It was fascinating recently to hear Melvin C. Almodovar, M.D. and Peter C. Laussen, M.D. describe the clinical transformation work that began a number of months ago at Boston Children’s Hospital under their leadership, and is now also spreading to Toronto’s Hospital for Sick Children, Since Dr. Laussen transitioned from Boston Children’s to that hospital last year. As I recounted in a recent article, Drs. Laussen and Almodovar saw the potential to leverage a potential relationship with a software vendor as an opportunity to truly enhance care management for infants in the hospital’s intensive care units, and seized it.
Essentially, Drs. Laussen and Almodovar looked at a problem with the care management of children with congenital heart problems who are cared for in hospital intensive care units—the challenge of having to personally monitor and analyze huge amounts of data derived from patient monitoring machines—and sought a way forward towards pathbreaking innovation. And, having been approached by a software vendor, the Burlington, Mass.-based Arcadia Solutions, they brought the Arcadia people into the discussion, and moved into a co-development initiative that has led to advanced new solutions to support the integration of data from patient monitoring devices into real-time care management in the intensive care unit (ICU) and cardiac intensive care unit (CICU) care areas.
There are several elements to this story that I found both fascinating and well worth pondering for lessons learned. First, the two physician leaders realized that, in order to self-develop, they would need to co-develop: the kinds of innovations they imagined were simply not possible to develop internally, and they needed a vendor partner that could partner with them in the truest sense. Second, very importantly, it was the physicians themselves who conceived of the set of solutions they needed, solutions that were profoundly connected to core clinical processes they wished to improve and whose improvement could potentially improve patient outcomes. Third, they understood that it would take considerable time to develop this new set of solutions, a set of solutions that, as far as these leaders believed, had never been implemented anywhere else. As a result, fourth, they were able to find resources outside their organization’s core IT budget in order to finance development, which was especially important in the early stages of development. Fifth, they persevered, through trial and error and initial development stages, until what they were able to create had become clearer and more achievable. And sixth, in the end, they created something important that is both sustainable and replicable, which means that their achievement could help the entire industry, and therefore, patients across the United States and beyond.
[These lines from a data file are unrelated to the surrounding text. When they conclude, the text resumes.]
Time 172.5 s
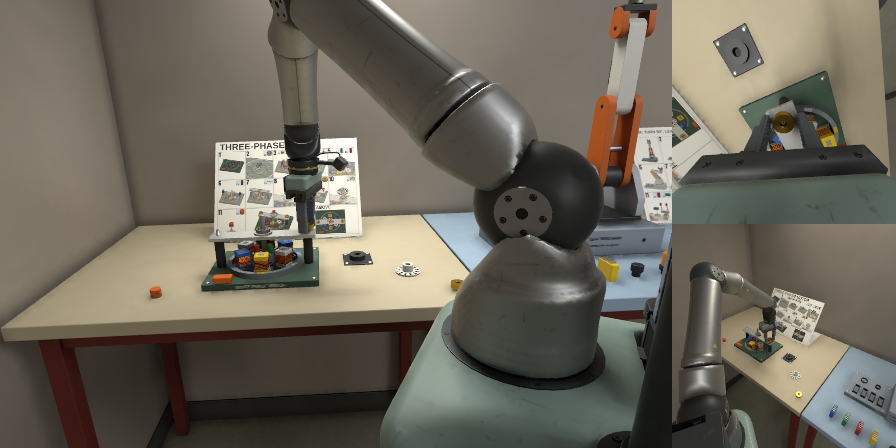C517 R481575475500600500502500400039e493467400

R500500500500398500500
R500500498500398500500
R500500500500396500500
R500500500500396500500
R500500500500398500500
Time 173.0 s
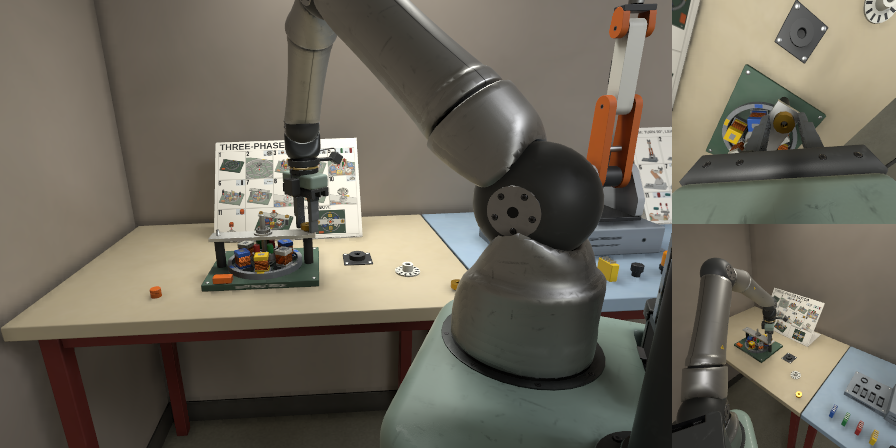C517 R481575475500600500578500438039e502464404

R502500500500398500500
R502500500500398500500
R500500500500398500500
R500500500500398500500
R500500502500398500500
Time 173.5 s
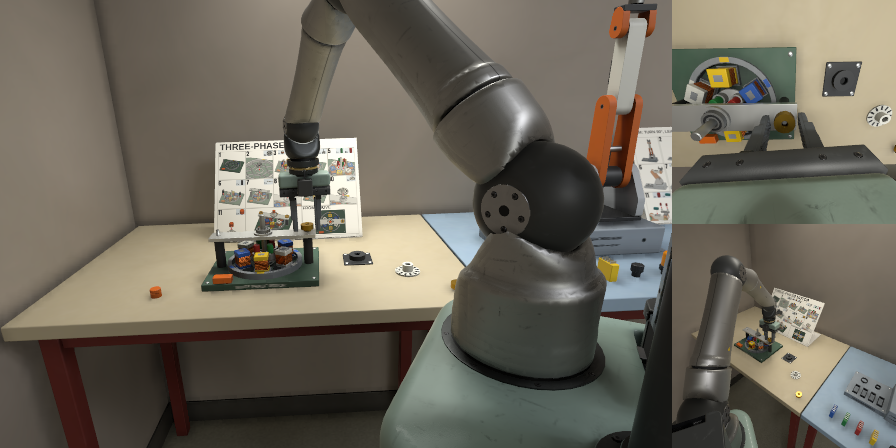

What Drs. Laussen and Almodovar has done, I will be so bold as to predict, represents one element in the wave of the future, insofar as the development of specific clinical informatics innovations is concerned. Now that the vast majority of hospital-based organizations have implemented or are soon to implement the core clinical information systems they must have to participate in the new healthcare—electronic health records, computerized physician order entry, electronic medication administration records, advanced pharmacy systems, and imaging informatics systems—and soon afterwards, the systems that will support accountable care, population health management, and value-based purchasing—data warehouses, performance dashboards, business intelligence and analytics, and so on—it seems clear that some very important remaining innovations will need to be driven by clinicians, including specialist physicians.
And this set of solutions around patient monitoring in the neonatal and pediatric intensive care units is a perfect example of that kind of innovation, one that can’t be achieved without clinicians driving the process from the start and being integral to the management of the process. I also believe that this kind of situation offers CIOs, CMIOs and other healthcare IT leaders wonderful opportunities to collaborate with physicians for truly win-win results.
In sum, this new set of horizons we face, around abundant opportunities to address niched or specific clinical care and care management issues, opens the door on the potential for very significant advances in clinical informatics, advances that ultimately will benefit our entire society. But more and more, these very clinically specialized opportunities will need to be clinician-driven to succeed, or even to be recognized. In that context, what has taken place at Boston Children’s Hospital is definitely a case study for consideration for its broad implications for all of us going forward.